Fragmento del Diario apócrifo de Alejandra, a propósito de su encuentro con Martín en el cine Cosmos (el de la salita roja), en el segundo de sus perturbadores sueños:

Cuando llegué al Cosmos, Martín ya tenía media hora esperándome. Habíamos quedado en ver La Strada. Al entrar nos dimos con la sorpresa de que las butacas y las paredes rojas habían cambiado completamente de posición, parecían haber retrocedido y daban la impresión de estar aguardándonos, como si nosotros fuéramos a ser su función.
La sala estaba vacía, pero la atmósfera que se respiraba allí dentro era espesa, como si en vez de aire uno inhalase sangre.
Agarré a Martín por una de las mangas de su saco (creo que fue la derecha), y lo forcé a huir. Él se resistió. Me dijo que quería ver cuál sería su papel, que si el de Zampanó o el del loco del violín, que cuál creía yo que le iba mejor.

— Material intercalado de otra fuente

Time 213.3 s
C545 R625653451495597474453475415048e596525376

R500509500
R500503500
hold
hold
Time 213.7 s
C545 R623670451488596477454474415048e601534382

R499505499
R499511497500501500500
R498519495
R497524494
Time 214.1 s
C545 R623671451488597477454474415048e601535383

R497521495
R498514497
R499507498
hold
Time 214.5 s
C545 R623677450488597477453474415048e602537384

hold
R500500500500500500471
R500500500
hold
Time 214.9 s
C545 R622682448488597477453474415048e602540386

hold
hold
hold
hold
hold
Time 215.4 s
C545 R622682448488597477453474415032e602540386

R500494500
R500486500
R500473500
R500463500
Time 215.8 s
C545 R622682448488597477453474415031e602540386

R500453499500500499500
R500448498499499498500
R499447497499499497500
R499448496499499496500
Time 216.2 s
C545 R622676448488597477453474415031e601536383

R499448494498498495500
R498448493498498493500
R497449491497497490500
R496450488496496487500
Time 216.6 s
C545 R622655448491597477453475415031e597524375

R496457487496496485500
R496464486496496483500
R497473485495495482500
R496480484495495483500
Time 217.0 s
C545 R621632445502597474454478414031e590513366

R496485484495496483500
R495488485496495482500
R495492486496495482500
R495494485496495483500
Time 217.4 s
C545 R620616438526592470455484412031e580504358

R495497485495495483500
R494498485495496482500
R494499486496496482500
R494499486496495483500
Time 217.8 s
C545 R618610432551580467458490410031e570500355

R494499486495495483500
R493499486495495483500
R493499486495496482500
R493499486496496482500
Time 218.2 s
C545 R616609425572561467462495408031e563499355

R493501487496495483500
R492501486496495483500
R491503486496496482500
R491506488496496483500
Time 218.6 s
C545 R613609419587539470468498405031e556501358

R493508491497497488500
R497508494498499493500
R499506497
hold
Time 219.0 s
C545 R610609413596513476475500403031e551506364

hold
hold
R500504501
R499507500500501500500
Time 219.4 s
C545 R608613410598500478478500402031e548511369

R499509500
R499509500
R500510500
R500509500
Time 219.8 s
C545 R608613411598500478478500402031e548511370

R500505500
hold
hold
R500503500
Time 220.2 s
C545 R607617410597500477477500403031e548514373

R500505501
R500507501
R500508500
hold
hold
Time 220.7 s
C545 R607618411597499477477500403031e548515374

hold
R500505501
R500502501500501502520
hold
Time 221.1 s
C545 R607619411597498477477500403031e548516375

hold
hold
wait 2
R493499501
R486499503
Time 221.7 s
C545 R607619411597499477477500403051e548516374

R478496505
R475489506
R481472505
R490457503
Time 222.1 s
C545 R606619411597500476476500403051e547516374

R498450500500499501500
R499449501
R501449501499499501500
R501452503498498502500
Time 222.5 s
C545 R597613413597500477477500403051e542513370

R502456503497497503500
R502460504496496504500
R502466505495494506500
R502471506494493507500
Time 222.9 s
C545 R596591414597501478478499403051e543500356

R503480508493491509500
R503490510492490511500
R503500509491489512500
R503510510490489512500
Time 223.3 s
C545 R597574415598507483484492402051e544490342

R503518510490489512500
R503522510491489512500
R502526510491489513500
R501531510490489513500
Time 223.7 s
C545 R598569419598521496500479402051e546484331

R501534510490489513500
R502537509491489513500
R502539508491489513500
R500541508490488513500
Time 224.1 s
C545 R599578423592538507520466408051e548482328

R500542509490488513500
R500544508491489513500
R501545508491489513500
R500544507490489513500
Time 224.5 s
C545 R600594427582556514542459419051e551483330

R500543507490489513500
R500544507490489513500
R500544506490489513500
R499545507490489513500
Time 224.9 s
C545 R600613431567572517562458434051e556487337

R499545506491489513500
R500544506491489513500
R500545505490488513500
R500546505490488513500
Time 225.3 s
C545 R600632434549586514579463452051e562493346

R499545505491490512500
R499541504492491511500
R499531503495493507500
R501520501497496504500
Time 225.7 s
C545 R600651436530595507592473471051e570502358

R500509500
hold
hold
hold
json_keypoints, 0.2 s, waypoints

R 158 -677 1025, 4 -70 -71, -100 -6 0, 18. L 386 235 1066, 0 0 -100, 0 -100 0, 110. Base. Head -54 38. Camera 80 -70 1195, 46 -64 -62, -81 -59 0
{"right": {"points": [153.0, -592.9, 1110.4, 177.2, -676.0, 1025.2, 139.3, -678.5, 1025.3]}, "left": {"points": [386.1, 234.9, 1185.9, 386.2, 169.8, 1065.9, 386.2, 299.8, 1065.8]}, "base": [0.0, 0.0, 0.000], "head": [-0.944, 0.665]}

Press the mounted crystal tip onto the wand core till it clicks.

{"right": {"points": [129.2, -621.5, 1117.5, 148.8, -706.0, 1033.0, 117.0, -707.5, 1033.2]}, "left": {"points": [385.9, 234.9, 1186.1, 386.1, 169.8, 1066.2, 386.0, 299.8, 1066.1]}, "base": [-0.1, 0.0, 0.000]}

Nunca pude entender el ensimismamiento de Martín, era como si de repente, se vaciara y se fuera volando. Todavía asustada, me senté en una de esas butacas intimidantes y lo animé a que hiciera el del loco. Entonces, violentamente, cogió mi pie izquierdo, lo puso sobre su hombro derecho y empezó a raspar con su quijada, justo allí, en la antípoda de mi talón. Yo solo lo contemplaba, como si en sus ubicuos ojos pudiera encontrar una brecha de luz, extendida hacia mí en forma de rampa, para así subir por ella y desaparecer en sus adentros, con la rapidez y ligereza de una repentina bocanada.

Pero he abierto los ojos. Entre nosotros, todavía, todo sigue siendo abismo tenebroso.

Sábado 7 de junio de 2003.
                                  A.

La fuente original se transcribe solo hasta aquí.